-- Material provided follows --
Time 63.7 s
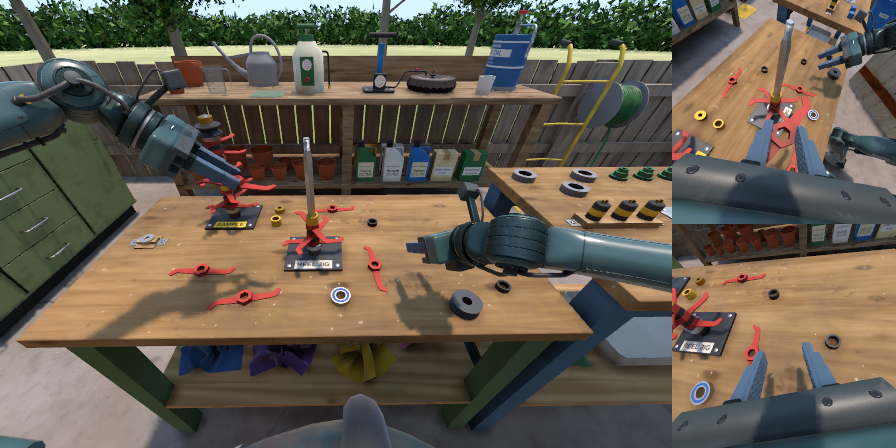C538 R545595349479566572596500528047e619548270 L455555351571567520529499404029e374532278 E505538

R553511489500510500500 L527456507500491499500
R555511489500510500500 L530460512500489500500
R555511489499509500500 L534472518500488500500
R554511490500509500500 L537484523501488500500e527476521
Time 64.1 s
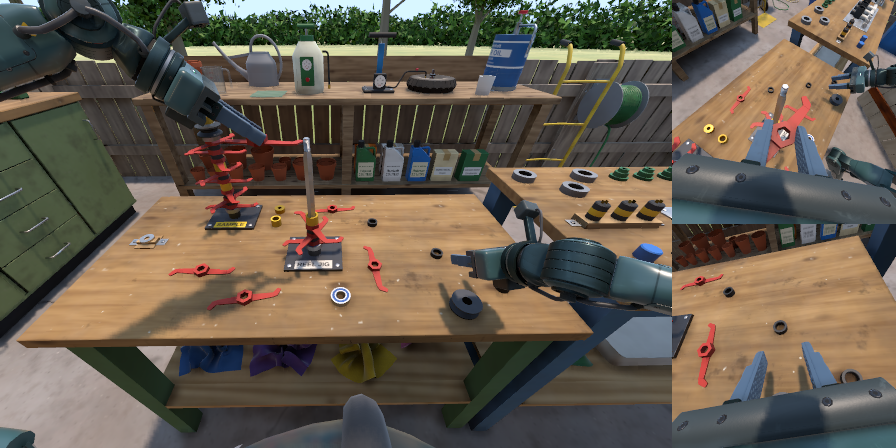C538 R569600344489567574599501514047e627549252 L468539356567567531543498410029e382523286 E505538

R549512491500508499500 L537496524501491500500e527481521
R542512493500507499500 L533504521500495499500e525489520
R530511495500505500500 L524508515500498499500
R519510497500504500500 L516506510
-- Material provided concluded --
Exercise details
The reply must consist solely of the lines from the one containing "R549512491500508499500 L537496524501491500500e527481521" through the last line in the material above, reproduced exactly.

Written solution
R549512491500508499500 L537496524501491500500e527481521
R542512493500507499500 L533504521500495499500e525489520
R530511495500505500500 L524508515500498499500
R519510497500504500500 L516506510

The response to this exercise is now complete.